Coma Off It: Removing Variable Point Spread Functions from Astronomical Images

TL;DR

This paper introduces a fast, post-processing method to homogenize the point-spread function across wide-field astronomical images, improving resolution and data uniformity without needing access to the original instrument.

Contribution

The authors present a novel, rapid PSF regularization technique that enhances image uniformity and resolution in astronomical data through simple convolution, independent of the original imaging instrument.

Findings

Produces highly uniform effective PSF across the field

Enables higher-resolution wide-field mosaics

Requires low computational cost

Abstract

We describe a rapid and direct method for regularizing, post-facto, the point-spread function (PSF) of a telescope or other imaging instrument, across its entire field of view.
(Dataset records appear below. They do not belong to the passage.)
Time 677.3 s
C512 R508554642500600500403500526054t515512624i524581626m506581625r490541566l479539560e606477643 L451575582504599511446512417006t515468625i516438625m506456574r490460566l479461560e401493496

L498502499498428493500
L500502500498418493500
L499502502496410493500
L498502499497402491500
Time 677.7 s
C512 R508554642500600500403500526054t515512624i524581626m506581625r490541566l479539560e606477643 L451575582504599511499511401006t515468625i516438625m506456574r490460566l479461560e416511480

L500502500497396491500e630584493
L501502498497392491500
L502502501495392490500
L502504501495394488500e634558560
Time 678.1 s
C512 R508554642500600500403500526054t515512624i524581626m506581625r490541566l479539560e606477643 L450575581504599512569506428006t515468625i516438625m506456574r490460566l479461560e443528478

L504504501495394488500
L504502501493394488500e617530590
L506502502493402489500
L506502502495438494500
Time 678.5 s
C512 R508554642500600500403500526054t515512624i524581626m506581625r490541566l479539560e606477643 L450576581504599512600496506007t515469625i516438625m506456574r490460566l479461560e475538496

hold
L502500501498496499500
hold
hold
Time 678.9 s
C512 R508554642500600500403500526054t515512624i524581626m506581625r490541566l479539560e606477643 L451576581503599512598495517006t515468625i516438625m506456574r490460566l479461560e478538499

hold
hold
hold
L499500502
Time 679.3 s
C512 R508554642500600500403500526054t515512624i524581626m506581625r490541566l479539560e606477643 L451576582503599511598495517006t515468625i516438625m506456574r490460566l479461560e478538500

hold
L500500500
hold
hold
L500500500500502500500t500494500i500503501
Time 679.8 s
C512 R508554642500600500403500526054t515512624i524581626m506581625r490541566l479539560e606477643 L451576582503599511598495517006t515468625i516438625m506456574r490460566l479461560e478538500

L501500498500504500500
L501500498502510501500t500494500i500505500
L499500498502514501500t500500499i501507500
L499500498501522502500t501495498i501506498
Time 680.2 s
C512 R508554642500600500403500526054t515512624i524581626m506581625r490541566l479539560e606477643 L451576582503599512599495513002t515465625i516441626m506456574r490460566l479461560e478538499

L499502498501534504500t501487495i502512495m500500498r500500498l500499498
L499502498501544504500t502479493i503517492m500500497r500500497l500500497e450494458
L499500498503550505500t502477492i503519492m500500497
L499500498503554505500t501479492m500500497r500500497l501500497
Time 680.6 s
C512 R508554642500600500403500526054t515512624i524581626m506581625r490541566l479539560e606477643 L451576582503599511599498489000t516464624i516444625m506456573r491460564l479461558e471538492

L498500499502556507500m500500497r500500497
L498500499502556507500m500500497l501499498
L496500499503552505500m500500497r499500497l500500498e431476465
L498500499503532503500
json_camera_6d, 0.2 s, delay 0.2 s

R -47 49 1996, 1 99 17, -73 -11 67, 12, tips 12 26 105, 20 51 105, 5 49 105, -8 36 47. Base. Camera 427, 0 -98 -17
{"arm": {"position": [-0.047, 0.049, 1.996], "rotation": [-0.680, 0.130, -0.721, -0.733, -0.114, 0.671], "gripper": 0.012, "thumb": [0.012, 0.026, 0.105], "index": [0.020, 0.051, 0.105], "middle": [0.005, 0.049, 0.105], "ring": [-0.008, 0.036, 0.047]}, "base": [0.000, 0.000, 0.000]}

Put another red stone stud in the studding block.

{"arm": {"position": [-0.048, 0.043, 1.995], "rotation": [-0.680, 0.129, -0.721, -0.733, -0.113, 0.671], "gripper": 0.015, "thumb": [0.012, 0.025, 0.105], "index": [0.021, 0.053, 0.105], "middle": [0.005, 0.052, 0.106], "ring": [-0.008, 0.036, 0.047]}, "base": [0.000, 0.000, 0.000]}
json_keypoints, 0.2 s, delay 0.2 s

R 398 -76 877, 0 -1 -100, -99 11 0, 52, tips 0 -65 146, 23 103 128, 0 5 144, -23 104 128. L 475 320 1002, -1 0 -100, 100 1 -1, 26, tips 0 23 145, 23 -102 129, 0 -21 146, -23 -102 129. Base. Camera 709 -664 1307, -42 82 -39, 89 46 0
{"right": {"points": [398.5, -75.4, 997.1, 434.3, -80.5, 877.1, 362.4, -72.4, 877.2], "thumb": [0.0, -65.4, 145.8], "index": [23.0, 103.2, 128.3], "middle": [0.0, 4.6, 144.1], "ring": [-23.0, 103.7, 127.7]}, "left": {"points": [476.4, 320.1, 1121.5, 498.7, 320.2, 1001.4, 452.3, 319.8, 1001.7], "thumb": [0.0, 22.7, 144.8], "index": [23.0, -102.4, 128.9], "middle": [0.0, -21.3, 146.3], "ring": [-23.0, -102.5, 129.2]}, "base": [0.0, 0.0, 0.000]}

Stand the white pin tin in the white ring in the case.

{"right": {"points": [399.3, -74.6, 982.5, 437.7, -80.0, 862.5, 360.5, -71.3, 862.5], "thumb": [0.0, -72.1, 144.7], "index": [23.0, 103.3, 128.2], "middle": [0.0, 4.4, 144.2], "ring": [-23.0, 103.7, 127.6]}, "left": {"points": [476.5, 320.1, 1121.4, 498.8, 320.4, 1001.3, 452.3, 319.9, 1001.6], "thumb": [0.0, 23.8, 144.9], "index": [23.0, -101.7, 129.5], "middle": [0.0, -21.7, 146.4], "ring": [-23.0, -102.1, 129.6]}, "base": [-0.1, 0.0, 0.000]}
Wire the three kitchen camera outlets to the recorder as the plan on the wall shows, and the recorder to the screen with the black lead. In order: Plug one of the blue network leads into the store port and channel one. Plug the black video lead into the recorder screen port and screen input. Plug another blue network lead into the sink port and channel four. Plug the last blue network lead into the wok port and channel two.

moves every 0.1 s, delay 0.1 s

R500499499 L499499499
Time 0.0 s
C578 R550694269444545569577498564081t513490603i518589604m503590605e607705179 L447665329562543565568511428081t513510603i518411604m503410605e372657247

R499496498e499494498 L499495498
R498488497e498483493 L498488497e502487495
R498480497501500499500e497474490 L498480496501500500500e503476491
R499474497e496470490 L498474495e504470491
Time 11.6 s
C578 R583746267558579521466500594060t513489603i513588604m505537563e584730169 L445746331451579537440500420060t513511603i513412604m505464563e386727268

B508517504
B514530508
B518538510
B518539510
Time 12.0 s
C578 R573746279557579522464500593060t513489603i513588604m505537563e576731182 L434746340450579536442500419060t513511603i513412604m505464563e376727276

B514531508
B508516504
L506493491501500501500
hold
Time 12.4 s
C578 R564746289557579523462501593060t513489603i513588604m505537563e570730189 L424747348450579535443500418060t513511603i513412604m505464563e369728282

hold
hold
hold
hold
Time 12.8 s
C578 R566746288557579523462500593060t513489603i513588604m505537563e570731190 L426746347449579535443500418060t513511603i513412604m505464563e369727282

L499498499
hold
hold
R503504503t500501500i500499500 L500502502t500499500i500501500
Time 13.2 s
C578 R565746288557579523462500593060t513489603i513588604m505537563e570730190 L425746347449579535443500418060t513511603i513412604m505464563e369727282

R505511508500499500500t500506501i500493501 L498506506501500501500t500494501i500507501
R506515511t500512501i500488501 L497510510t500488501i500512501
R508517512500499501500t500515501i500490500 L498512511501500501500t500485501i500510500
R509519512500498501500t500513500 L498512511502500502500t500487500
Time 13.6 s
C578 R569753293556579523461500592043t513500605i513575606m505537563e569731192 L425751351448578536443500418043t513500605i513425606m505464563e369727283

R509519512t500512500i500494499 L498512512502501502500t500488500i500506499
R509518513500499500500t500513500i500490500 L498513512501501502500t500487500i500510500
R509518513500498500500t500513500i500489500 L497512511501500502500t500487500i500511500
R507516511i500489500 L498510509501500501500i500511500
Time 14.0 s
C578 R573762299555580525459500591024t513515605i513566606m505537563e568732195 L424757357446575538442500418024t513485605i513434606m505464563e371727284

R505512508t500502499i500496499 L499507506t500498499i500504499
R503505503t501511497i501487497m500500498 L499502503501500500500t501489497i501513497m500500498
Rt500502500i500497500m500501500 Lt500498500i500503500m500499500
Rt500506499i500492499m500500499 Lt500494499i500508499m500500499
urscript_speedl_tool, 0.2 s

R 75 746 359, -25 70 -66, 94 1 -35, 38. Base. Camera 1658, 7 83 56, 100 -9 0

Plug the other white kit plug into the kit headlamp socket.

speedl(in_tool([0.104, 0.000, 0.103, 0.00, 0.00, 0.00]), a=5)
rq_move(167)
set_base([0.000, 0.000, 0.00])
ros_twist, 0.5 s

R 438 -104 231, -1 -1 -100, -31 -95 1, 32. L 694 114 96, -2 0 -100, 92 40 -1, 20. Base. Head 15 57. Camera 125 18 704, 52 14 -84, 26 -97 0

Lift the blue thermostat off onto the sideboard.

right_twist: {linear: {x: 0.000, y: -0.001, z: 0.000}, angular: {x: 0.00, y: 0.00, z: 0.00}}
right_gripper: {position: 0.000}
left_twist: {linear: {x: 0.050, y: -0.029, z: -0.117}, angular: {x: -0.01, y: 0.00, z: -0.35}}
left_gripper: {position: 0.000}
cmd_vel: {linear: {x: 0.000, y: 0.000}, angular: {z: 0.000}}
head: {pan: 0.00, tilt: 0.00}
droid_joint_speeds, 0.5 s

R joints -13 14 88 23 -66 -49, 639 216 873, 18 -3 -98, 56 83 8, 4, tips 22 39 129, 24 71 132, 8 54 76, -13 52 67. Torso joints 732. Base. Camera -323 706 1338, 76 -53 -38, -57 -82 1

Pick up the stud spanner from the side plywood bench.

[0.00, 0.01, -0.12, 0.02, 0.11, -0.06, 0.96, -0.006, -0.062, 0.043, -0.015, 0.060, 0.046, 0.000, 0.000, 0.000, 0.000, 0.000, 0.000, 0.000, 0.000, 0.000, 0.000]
Imaging instruments in general blur point sources of light by local convolution with a point-spread function that varies slowly across the field of view, due to coma, spherical aberration, and similar effects. It is possible to regularize the PSF in post-processing, producing data with a homogeneous ``effective PSF'' across the entire field of view. In turn, the method enables seamless wide-field astronomical mosaics at higher resolution than would otherwise be achievable, and potentially changes the design trade space for telescopes, lenses, and other optical systems where data uniformity is important. For many kinds of optical aberration, simple and rapid convolution with a locally optimized ``transfer PSF'' produces extremely uniform imaging properties at low computational cost. PSF regularization} does not require access to the instrument that obtained the data, and can be bootstrapped from existing data sets that include starfield images or other means of estimating the PSF across the field.